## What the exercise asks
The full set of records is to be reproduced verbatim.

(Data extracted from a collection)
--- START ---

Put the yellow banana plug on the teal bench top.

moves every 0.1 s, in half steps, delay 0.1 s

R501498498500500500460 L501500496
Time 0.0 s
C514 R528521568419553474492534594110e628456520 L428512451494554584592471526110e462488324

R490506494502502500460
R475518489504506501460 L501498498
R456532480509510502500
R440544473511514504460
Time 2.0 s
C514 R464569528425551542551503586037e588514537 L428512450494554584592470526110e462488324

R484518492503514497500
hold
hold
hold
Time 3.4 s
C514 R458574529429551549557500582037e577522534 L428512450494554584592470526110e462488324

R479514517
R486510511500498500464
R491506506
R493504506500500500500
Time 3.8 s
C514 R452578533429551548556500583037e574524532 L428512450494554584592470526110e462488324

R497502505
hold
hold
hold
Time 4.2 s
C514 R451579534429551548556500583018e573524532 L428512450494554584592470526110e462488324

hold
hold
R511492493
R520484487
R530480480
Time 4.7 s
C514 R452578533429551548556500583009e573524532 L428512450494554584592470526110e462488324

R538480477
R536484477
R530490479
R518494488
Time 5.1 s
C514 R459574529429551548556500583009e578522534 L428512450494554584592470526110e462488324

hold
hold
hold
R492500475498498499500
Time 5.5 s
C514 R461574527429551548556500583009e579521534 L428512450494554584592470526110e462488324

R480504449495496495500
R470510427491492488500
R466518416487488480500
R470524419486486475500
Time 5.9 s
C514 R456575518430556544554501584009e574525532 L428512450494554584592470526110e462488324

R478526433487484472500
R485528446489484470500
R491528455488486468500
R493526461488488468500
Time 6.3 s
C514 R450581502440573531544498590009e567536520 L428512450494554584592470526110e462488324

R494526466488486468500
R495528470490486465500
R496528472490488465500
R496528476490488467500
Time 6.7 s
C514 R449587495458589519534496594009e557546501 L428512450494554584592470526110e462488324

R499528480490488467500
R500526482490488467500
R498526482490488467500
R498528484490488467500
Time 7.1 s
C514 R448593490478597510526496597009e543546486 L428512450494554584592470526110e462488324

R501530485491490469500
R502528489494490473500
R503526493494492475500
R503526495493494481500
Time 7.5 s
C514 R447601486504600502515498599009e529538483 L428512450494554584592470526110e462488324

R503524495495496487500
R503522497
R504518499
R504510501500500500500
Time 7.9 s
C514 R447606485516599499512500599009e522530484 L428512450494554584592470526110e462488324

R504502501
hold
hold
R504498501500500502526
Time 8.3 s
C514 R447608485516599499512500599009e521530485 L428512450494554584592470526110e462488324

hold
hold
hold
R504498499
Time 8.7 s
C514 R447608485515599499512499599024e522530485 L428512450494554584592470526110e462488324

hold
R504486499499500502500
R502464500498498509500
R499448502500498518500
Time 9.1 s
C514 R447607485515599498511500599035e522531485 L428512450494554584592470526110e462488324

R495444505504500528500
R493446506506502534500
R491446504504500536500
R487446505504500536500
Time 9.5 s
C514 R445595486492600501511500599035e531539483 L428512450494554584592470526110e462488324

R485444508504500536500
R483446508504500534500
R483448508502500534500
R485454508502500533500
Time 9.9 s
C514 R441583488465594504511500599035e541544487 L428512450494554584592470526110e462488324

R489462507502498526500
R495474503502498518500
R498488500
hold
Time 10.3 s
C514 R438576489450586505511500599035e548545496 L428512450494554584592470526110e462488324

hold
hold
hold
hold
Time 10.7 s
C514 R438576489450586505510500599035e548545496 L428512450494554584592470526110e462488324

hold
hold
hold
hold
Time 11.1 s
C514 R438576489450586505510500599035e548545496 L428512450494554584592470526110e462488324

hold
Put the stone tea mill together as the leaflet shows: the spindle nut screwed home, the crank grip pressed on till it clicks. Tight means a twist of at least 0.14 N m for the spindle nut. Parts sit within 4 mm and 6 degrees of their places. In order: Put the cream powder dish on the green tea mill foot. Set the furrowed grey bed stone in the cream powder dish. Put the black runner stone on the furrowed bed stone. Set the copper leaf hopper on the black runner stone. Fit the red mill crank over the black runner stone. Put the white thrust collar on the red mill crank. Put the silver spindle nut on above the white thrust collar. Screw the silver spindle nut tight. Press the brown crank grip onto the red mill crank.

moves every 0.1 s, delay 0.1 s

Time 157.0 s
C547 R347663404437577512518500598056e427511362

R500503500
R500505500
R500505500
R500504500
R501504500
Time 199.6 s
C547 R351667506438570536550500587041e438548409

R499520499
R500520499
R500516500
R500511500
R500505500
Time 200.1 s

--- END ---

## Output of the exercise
Put the yellow banana plug on the teal bench top.

moves every 0.1 s, in half steps, delay 0.1 s

R501498498500500500460 L501500496
Time 0.0 s
C514 R528521568419553474492534594110e628456520 L428512451494554584592471526110e462488324

R490506494502502500460
R475518489504506501460 L501498498
R456532480509510502500
R440544473511514504460
Time 2.0 s
C514 R464569528425551542551503586037e588514537 L428512450494554584592470526110e462488324

R484518492503514497500
hold
hold
hold
Time 3.4 s
C514 R458574529429551549557500582037e577522534 L428512450494554584592470526110e462488324

R479514517
R486510511500498500464
R491506506
R493504506500500500500
Time 3.8 s
C514 R452578533429551548556500583037e574524532 L428512450494554584592470526110e462488324

R497502505
hold
hold
hold
Time 4.2 s
C514 R451579534429551548556500583018e573524532 L428512450494554584592470526110e462488324

hold
hold
R511492493
R520484487
R530480480
Time 4.7 s
C514 R452578533429551548556500583009e573524532 L428512450494554584592470526110e462488324

R538480477
R536484477
R530490479
R518494488
Time 5.1 s
C514 R459574529429551548556500583009e578522534 L428512450494554584592470526110e462488324

hold
hold
hold
R492500475498498499500
Time 5.5 s
C514 R461574527429551548556500583009e579521534 L428512450494554584592470526110e462488324

R480504449495496495500
R470510427491492488500
R466518416487488480500
R470524419486486475500
Time 5.9 s
C514 R456575518430556544554501584009e574525532 L428512450494554584592470526110e462488324

R478526433487484472500
R485528446489484470500
R491528455488486468500
R493526461488488468500
Time 6.3 s
C514 R450581502440573531544498590009e567536520 L428512450494554584592470526110e462488324

R494526466488486468500
R495528470490486465500
R496528472490488465500
R496528476490488467500
Time 6.7 s
C514 R449587495458589519534496594009e557546501 L428512450494554584592470526110e462488324

R499528480490488467500
R500526482490488467500
R498526482490488467500
R498528484490488467500
Time 7.1 s
C514 R448593490478597510526496597009e543546486 L428512450494554584592470526110e462488324

R501530485491490469500
R502528489494490473500
R503526493494492475500
R503526495493494481500
Time 7.5 s
C514 R447601486504600502515498599009e529538483 L428512450494554584592470526110e462488324

R503524495495496487500
R503522497
R504518499
R504510501500500500500
Time 7.9 s
C514 R447606485516599499512500599009e522530484 L428512450494554584592470526110e462488324

R504502501
hold
hold
R504498501500500502526
Time 8.3 s
C514 R447608485516599499512500599009e521530485 L428512450494554584592470526110e462488324

hold
hold
hold
R504498499
Time 8.7 s
C514 R447608485515599499512499599024e522530485 L428512450494554584592470526110e462488324

hold
R504486499499500502500
R502464500498498509500
R499448502500498518500
Time 9.1 s
C514 R447607485515599498511500599035e522531485 L428512450494554584592470526110e462488324

R495444505504500528500
R493446506506502534500
R491446504504500536500
R487446505504500536500
Time 9.5 s
C514 R445595486492600501511500599035e531539483 L428512450494554584592470526110e462488324

R485444508504500536500
R483446508504500534500
R483448508502500534500
R485454508502500533500
Time 9.9 s
C514 R441583488465594504511500599035e541544487 L428512450494554584592470526110e462488324

R489462507502498526500
R495474503502498518500
R498488500
hold
Time 10.3 s
C514 R438576489450586505511500599035e548545496 L428512450494554584592470526110e462488324

hold
hold
hold
hold
Time 10.7 s
C514 R438576489450586505510500599035e548545496 L428512450494554584592470526110e462488324

hold
hold
hold
hold
Time 11.1 s
C514 R438576489450586505510500599035e548545496 L428512450494554584592470526110e462488324

hold
Put the stone tea mill together as the leaflet shows: the spindle nut screwed home, the crank grip pressed on till it clicks. Tight means a twist of at least 0.14 N m for the spindle nut. Parts sit within 4 mm and 6 degrees of their places. In order: Put the cream powder dish on the green tea mill foot. Set the furrowed grey bed stone in the cream powder dish. Put the black runner stone on the furrowed bed stone. Set the copper leaf hopper on the black runner stone. Fit the red mill crank over the black runner stone. Put the white thrust collar on the red mill crank. Put the silver spindle nut on above the white thrust collar. Screw the silver spindle nut tight. Press the brown crank grip onto the red mill crank.

moves every 0.1 s, delay 0.1 s

Time 157.0 s
C547 R347663404437577512518500598056e427511362

R500503500
R500505500
R500505500
R500504500
R501504500
Time 199.6 s
C547 R351667506438570536550500587041e438548409

R499520499
R500520499
R500516500
R500511500
R500505500
Time 200.1 s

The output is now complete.